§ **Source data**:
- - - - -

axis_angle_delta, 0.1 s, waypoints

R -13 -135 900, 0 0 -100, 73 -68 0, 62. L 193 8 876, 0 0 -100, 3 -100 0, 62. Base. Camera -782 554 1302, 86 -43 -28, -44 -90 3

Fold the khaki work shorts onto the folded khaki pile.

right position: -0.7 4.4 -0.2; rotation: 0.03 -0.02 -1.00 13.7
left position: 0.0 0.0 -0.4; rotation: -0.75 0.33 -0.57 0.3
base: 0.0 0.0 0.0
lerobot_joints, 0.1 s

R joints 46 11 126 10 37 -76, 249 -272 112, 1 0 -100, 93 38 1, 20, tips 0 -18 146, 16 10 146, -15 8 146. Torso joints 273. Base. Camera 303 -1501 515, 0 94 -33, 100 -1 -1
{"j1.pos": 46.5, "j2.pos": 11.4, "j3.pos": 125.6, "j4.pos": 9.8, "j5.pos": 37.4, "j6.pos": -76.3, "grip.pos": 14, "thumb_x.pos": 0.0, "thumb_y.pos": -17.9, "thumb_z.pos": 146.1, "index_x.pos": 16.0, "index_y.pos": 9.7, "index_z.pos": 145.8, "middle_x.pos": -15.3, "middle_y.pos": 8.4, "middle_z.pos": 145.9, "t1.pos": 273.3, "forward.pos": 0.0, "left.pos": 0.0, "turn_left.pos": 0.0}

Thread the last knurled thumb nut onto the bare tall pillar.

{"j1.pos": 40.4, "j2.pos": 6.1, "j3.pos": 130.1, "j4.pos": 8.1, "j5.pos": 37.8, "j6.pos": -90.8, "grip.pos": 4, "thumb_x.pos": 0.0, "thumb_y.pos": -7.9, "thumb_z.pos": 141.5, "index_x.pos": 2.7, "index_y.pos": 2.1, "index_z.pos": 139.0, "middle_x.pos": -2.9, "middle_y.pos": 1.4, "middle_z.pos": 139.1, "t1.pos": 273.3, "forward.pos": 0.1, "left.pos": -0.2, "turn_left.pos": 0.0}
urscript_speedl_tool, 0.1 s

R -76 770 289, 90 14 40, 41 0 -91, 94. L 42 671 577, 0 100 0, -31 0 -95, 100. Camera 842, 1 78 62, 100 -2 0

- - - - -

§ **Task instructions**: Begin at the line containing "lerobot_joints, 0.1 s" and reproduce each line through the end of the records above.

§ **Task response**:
lerobot_joints, 0.1 s

R joints 46 11 126 10 37 -76, 249 -272 112, 1 0 -100, 93 38 1, 20, tips 0 -18 146, 16 10 146, -15 8 146. Torso joints 273. Base. Camera 303 -1501 515, 0 94 -33, 100 -1 -1
{"j1.pos": 46.5, "j2.pos": 11.4, "j3.pos": 125.6, "j4.pos": 9.8, "j5.pos": 37.4, "j6.pos": -76.3, "grip.pos": 14, "thumb_x.pos": 0.0, "thumb_y.pos": -17.9, "thumb_z.pos": 146.1, "index_x.pos": 16.0, "index_y.pos": 9.7, "index_z.pos": 145.8, "middle_x.pos": -15.3, "middle_y.pos": 8.4, "middle_z.pos": 145.9, "t1.pos": 273.3, "forward.pos": 0.0, "left.pos": 0.0, "turn_left.pos": 0.0}

Thread the last knurled thumb nut onto the bare tall pillar.

{"j1.pos": 40.4, "j2.pos": 6.1, "j3.pos": 130.1, "j4.pos": 8.1, "j5.pos": 37.8, "j6.pos": -90.8, "grip.pos": 4, "thumb_x.pos": 0.0, "thumb_y.pos": -7.9, "thumb_z.pos": 141.5, "index_x.pos": 2.7, "index_y.pos": 2.1, "index_z.pos": 139.0, "middle_x.pos": -2.9, "middle_y.pos": 1.4, "middle_z.pos": 139.1, "t1.pos": 273.3, "forward.pos": 0.1, "left.pos": -0.2, "turn_left.pos": 0.0}
urscript_speedl_tool, 0.1 s

R -76 770 289, 90 14 40, 41 0 -91, 94. L 42 671 577, 0 100 0, -31 0 -95, 100. Camera 842, 1 78 62, 100 -2 0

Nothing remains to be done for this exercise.